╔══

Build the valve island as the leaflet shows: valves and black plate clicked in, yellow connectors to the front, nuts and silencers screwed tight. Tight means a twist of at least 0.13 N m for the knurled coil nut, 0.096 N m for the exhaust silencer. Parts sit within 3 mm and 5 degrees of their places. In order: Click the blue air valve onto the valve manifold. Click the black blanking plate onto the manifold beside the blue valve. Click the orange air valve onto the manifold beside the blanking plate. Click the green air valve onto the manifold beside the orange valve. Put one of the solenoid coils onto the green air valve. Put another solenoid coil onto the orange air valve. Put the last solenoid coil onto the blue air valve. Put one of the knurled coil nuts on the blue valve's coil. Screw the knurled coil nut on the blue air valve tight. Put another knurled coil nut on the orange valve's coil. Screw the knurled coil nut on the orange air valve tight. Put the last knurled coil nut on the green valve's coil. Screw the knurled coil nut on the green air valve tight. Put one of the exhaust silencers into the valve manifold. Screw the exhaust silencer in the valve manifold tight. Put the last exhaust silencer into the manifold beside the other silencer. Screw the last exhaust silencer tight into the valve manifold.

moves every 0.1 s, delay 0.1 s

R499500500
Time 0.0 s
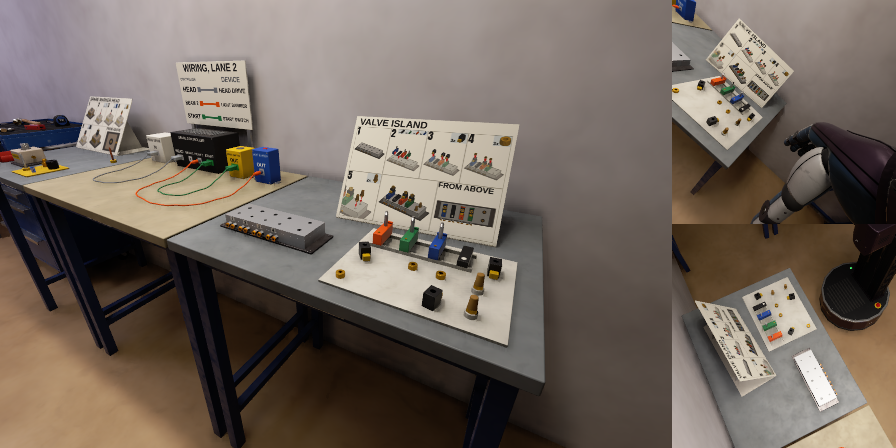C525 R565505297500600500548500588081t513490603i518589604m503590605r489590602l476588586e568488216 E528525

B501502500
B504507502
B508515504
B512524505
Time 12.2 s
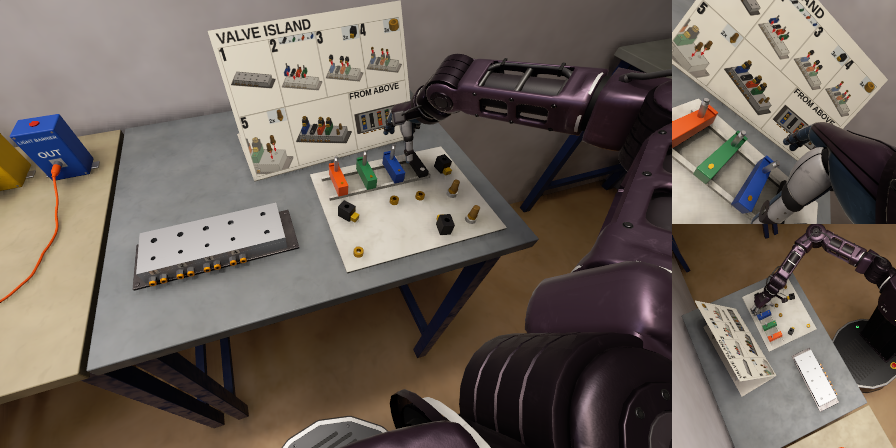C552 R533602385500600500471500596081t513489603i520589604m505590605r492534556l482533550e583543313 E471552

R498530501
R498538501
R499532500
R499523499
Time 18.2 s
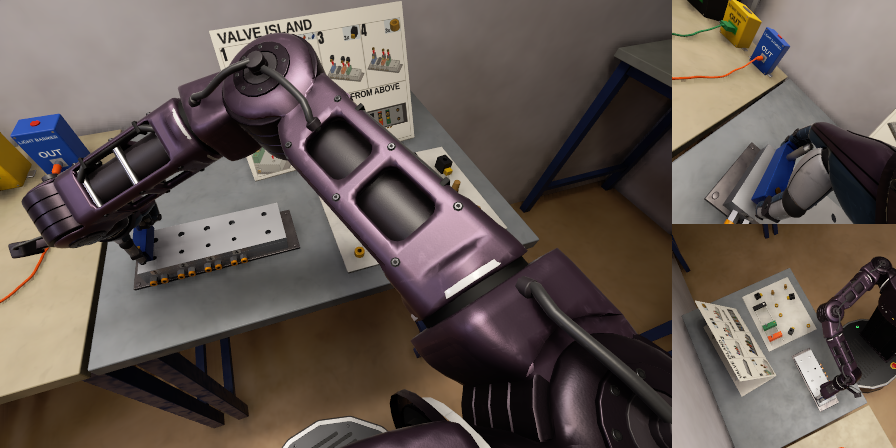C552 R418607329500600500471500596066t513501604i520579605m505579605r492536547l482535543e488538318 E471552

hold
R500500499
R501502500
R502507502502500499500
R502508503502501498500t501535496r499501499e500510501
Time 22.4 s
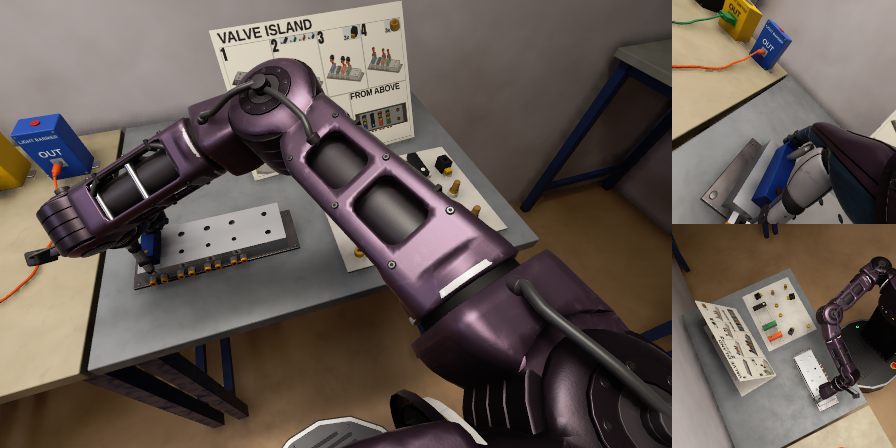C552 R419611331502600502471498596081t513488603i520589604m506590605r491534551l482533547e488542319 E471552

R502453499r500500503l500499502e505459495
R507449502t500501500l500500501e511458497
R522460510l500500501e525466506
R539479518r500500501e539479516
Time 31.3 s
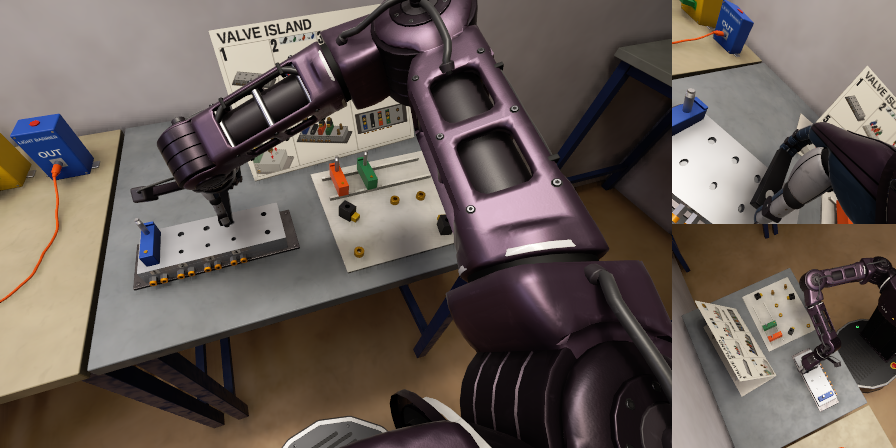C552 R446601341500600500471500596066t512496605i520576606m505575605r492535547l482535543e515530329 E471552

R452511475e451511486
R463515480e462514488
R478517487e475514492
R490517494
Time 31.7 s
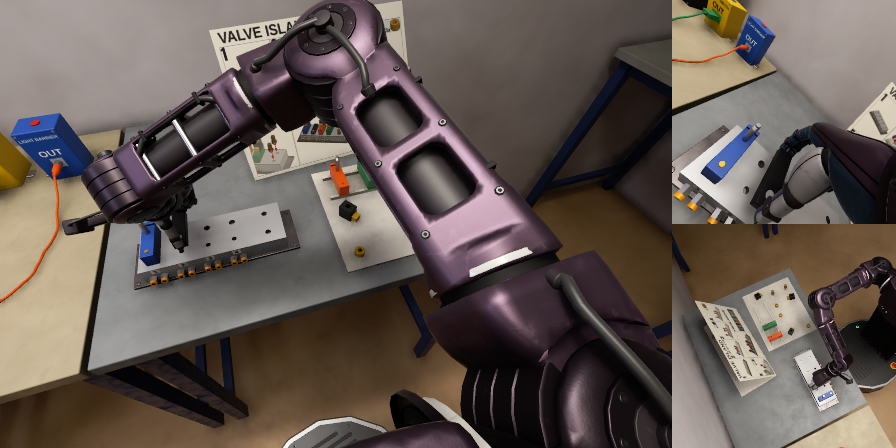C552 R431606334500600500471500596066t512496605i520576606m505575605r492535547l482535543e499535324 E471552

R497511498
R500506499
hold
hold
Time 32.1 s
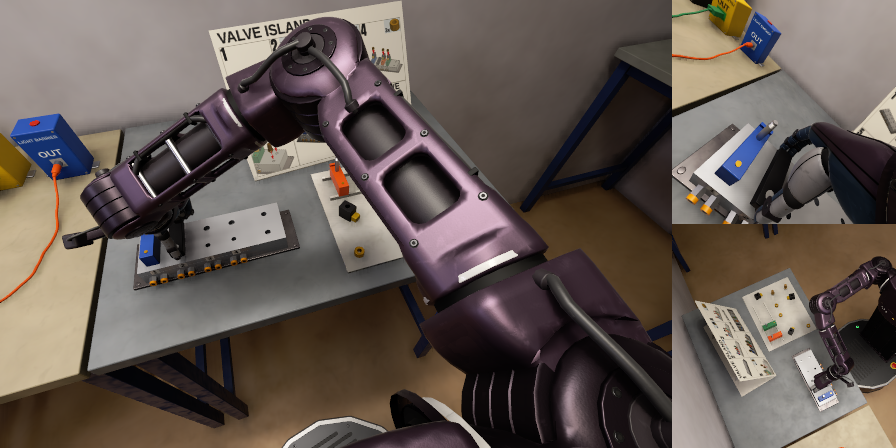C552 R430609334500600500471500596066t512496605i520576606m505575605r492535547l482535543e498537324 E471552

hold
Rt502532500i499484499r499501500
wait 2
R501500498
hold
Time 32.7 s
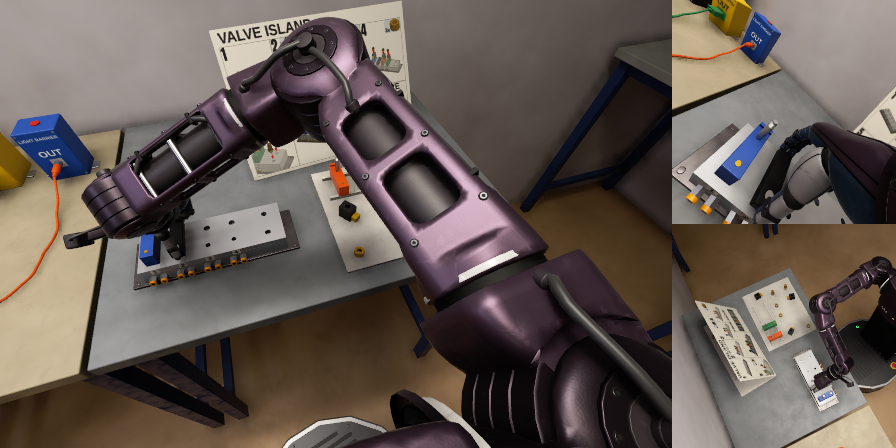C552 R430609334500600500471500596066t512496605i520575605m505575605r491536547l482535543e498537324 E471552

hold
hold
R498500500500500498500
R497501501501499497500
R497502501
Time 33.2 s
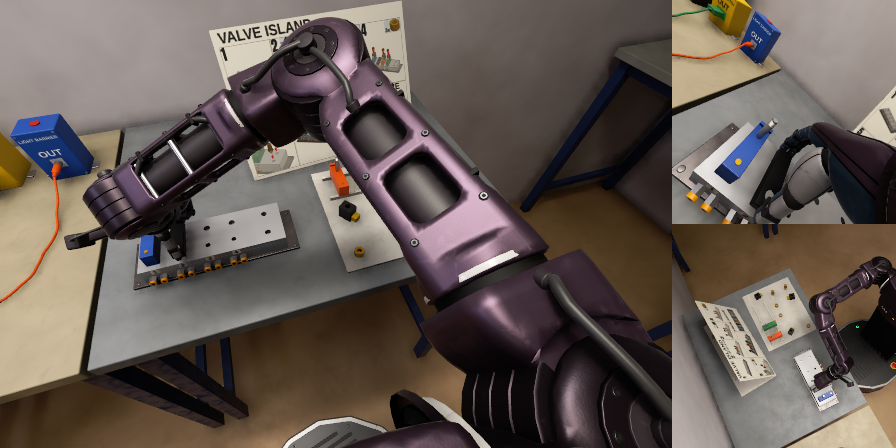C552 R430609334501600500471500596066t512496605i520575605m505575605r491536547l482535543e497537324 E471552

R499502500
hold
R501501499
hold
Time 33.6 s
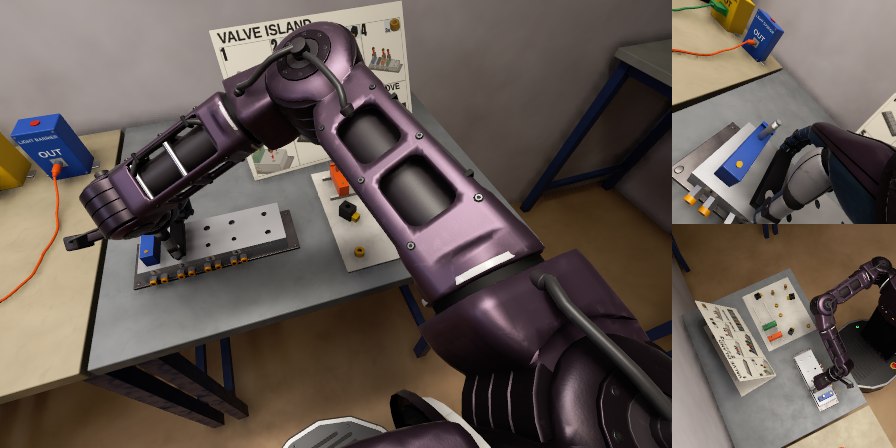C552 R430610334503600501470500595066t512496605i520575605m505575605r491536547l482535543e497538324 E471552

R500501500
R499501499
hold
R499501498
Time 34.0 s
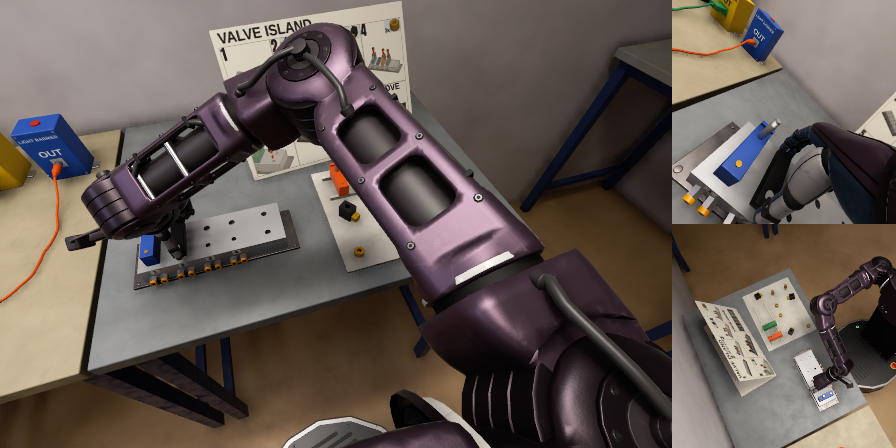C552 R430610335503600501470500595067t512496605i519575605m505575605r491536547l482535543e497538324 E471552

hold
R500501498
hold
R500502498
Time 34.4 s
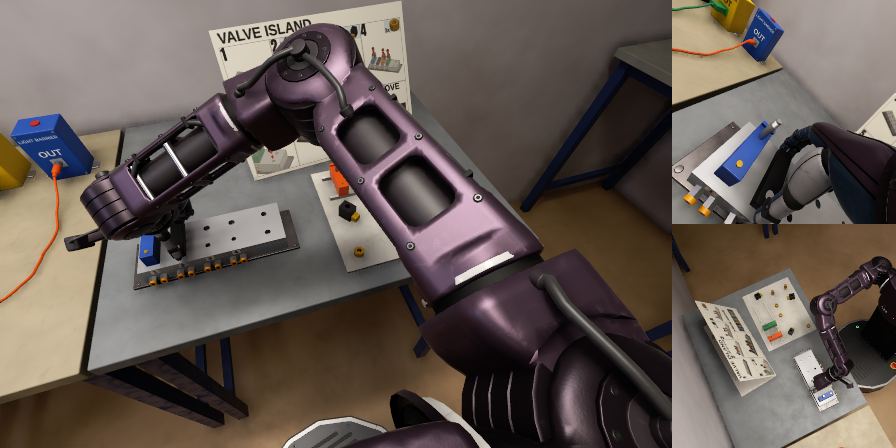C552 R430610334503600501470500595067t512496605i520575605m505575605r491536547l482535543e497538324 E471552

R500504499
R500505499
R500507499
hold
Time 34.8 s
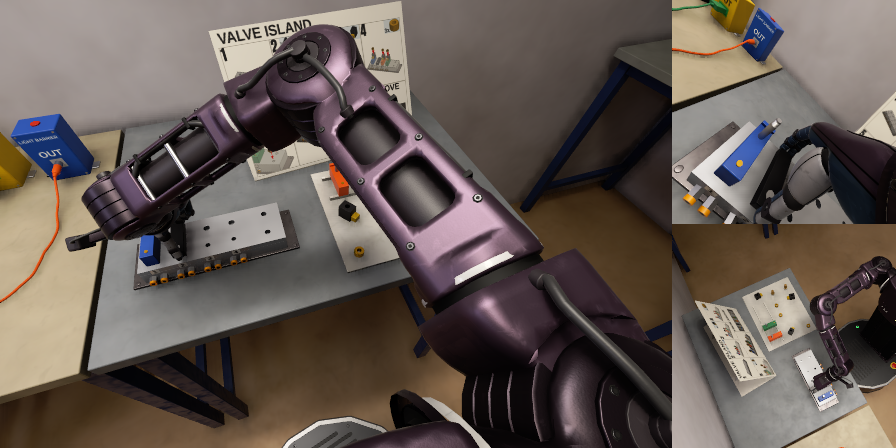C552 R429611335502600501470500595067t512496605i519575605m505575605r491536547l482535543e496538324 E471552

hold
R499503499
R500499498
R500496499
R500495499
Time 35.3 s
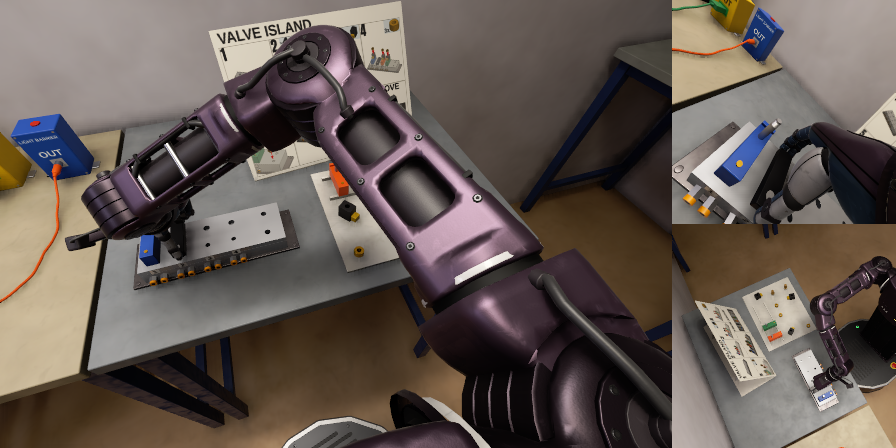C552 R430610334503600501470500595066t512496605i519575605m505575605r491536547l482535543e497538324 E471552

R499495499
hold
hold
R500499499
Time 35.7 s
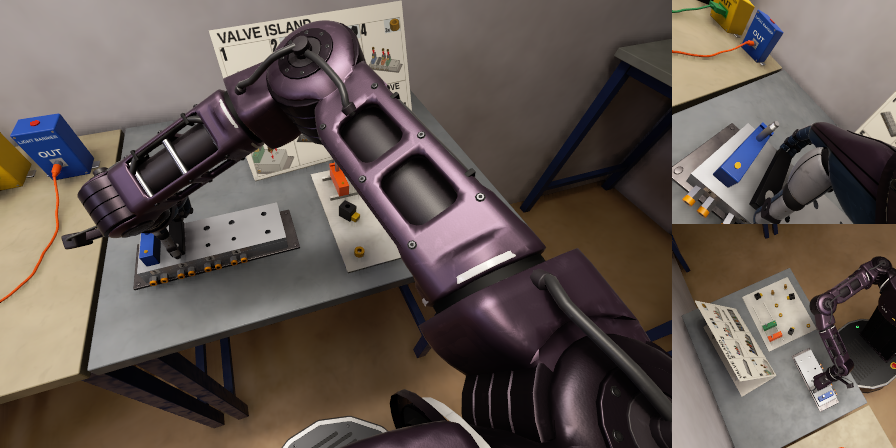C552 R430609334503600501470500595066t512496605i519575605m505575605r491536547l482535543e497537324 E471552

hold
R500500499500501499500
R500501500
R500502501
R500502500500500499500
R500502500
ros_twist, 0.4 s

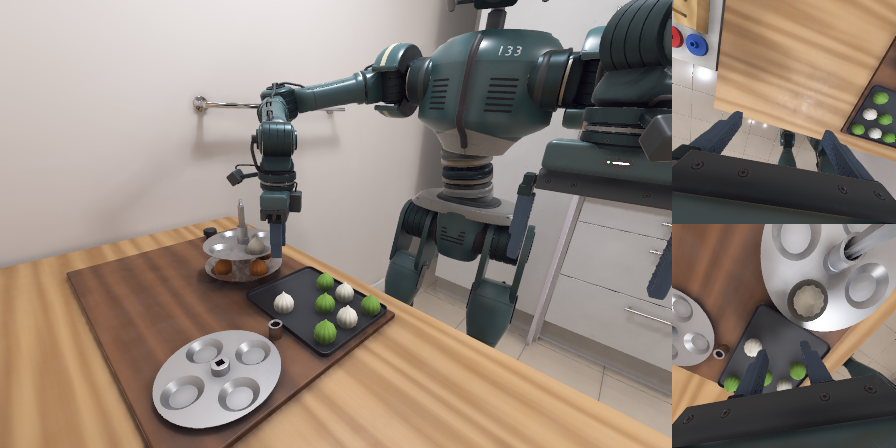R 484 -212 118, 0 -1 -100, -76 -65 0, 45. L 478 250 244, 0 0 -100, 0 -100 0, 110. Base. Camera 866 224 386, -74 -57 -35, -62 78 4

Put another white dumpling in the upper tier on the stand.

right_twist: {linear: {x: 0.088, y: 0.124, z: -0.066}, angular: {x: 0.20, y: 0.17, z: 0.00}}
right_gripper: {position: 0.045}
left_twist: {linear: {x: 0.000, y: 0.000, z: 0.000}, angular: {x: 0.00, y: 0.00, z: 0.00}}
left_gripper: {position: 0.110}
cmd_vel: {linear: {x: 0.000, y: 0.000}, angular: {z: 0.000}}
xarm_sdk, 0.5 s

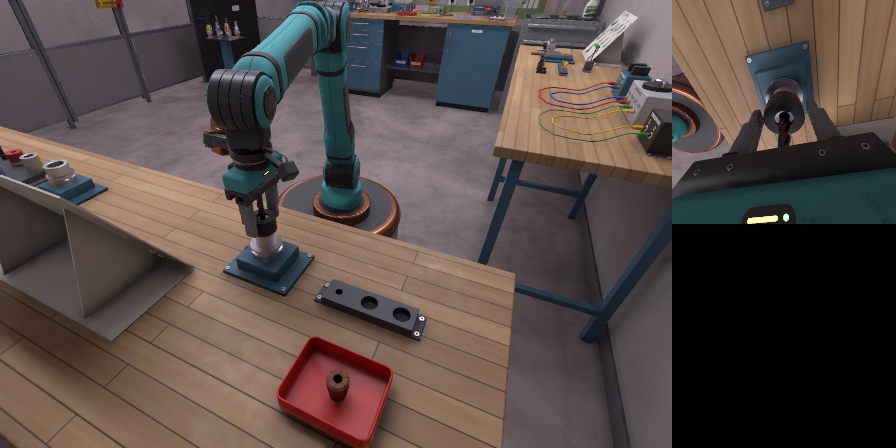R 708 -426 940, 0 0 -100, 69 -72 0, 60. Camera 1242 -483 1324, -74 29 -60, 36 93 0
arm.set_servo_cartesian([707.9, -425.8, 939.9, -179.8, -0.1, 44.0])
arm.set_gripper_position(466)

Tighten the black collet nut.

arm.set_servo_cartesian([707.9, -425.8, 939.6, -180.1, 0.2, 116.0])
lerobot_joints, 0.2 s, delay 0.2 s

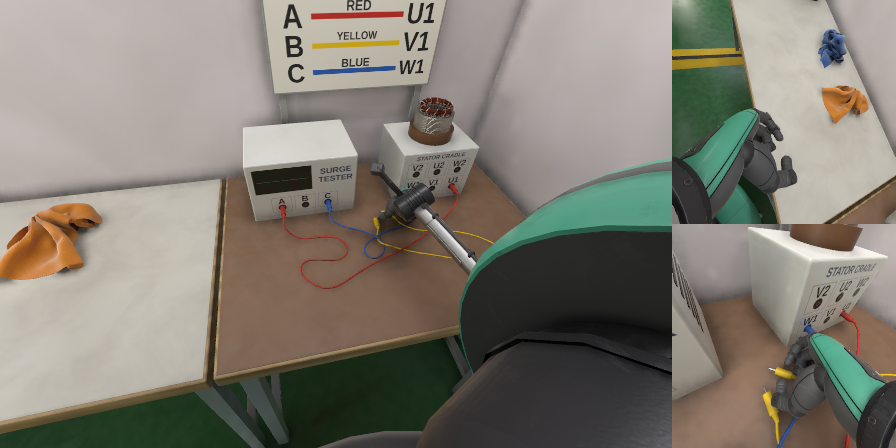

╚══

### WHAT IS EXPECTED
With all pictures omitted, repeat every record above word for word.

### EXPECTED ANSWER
Build the valve island as the leaflet shows: valves and black plate clicked in, yellow connectors to the front, nuts and silencers screwed tight. Tight means a twist of at least 0.13 N m for the knurled coil nut, 0.096 N m for the exhaust silencer. Parts sit within 3 mm and 5 degrees of their places. In order: Click the blue air valve onto the valve manifold. Click the black blanking plate onto the manifold beside the blue valve. Click the orange air valve onto the manifold beside the blanking plate. Click the green air valve onto the manifold beside the orange valve. Put one of the solenoid coils onto the green air valve. Put another solenoid coil onto the orange air valve. Put the last solenoid coil onto the blue air valve. Put one of the knurled coil nuts on the blue valve's coil. Screw the knurled coil nut on the blue air valve tight. Put another knurled coil nut on the orange valve's coil. Screw the knurled coil nut on the orange air valve tight. Put the last knurled coil nut on the green valve's coil. Screw the knurled coil nut on the green air valve tight. Put one of the exhaust silencers into the valve manifold. Screw the exhaust silencer in the valve manifold tight. Put the last exhaust silencer into the manifold beside the other silencer. Screw the last exhaust silencer tight into the valve manifold.

moves every 0.1 s, delay 0.1 s

R499500500
Time 0.0 s
C525 R565505297500600500548500588081t513490603i518589604m503590605r489590602l476588586e568488216 E528525

B501502500
B504507502
B508515504
B512524505
Time 12.2 s
C552 R533602385500600500471500596081t513489603i520589604m505590605r492534556l482533550e583543313 E471552

R498530501
R498538501
R499532500
R499523499
Time 18.2 s
C552 R418607329500600500471500596066t513501604i520579605m505579605r492536547l482535543e488538318 E471552

hold
R500500499
R501502500
R502507502502500499500
R502508503502501498500t501535496r499501499e500510501
Time 22.4 s
C552 R419611331502600502471498596081t513488603i520589604m506590605r491534551l482533547e488542319 E471552

R502453499r500500503l500499502e505459495
R507449502t500501500l500500501e511458497
R522460510l500500501e525466506
R539479518r500500501e539479516
Time 31.3 s
C552 R446601341500600500471500596066t512496605i520576606m505575605r492535547l482535543e515530329 E471552

R452511475e451511486
R463515480e462514488
R478517487e475514492
R490517494
Time 31.7 s
C552 R431606334500600500471500596066t512496605i520576606m505575605r492535547l482535543e499535324 E471552

R497511498
R500506499
hold
hold
Time 32.1 s
C552 R430609334500600500471500596066t512496605i520576606m505575605r492535547l482535543e498537324 E471552

hold
Rt502532500i499484499r499501500
wait 2
R501500498
hold
Time 32.7 s
C552 R430609334500600500471500596066t512496605i520575605m505575605r491536547l482535543e498537324 E471552

hold
hold
R498500500500500498500
R497501501501499497500
R497502501
Time 33.2 s
C552 R430609334501600500471500596066t512496605i520575605m505575605r491536547l482535543e497537324 E471552

R499502500
hold
R501501499
hold
Time 33.6 s
C552 R430610334503600501470500595066t512496605i520575605m505575605r491536547l482535543e497538324 E471552

R500501500
R499501499
hold
R499501498
Time 34.0 s
C552 R430610335503600501470500595067t512496605i519575605m505575605r491536547l482535543e497538324 E471552

hold
R500501498
hold
R500502498
Time 34.4 s
C552 R430610334503600501470500595067t512496605i520575605m505575605r491536547l482535543e497538324 E471552

R500504499
R500505499
R500507499
hold
Time 34.8 s
C552 R429611335502600501470500595067t512496605i519575605m505575605r491536547l482535543e496538324 E471552

hold
R499503499
R500499498
R500496499
R500495499
Time 35.3 s
C552 R430610334503600501470500595066t512496605i519575605m505575605r491536547l482535543e497538324 E471552

R499495499
hold
hold
R500499499
Time 35.7 s
C552 R430609334503600501470500595066t512496605i519575605m505575605r491536547l482535543e497537324 E471552

hold
R500500499500501499500
R500501500
R500502501
R500502500500500499500
R500502500
ros_twist, 0.4 s

R 484 -212 118, 0 -1 -100, -76 -65 0, 45. L 478 250 244, 0 0 -100, 0 -100 0, 110. Base. Camera 866 224 386, -74 -57 -35, -62 78 4

Put another white dumpling in the upper tier on the stand.

right_twist: {linear: {x: 0.088, y: 0.124, z: -0.066}, angular: {x: 0.20, y: 0.17, z: 0.00}}
right_gripper: {position: 0.045}
left_twist: {linear: {x: 0.000, y: 0.000, z: 0.000}, angular: {x: 0.00, y: 0.00, z: 0.00}}
left_gripper: {position: 0.110}
cmd_vel: {linear: {x: 0.000, y: 0.000}, angular: {z: 0.000}}
xarm_sdk, 0.5 s

R 708 -426 940, 0 0 -100, 69 -72 0, 60. Camera 1242 -483 1324, -74 29 -60, 36 93 0
arm.set_servo_cartesian([707.9, -425.8, 939.9, -179.8, -0.1, 44.0])
arm.set_gripper_position(466)

Tighten the black collet nut.

arm.set_servo_cartesian([707.9, -425.8, 939.6, -180.1, 0.2, 116.0])
lerobot_joints, 0.2 s, delay 0.2 s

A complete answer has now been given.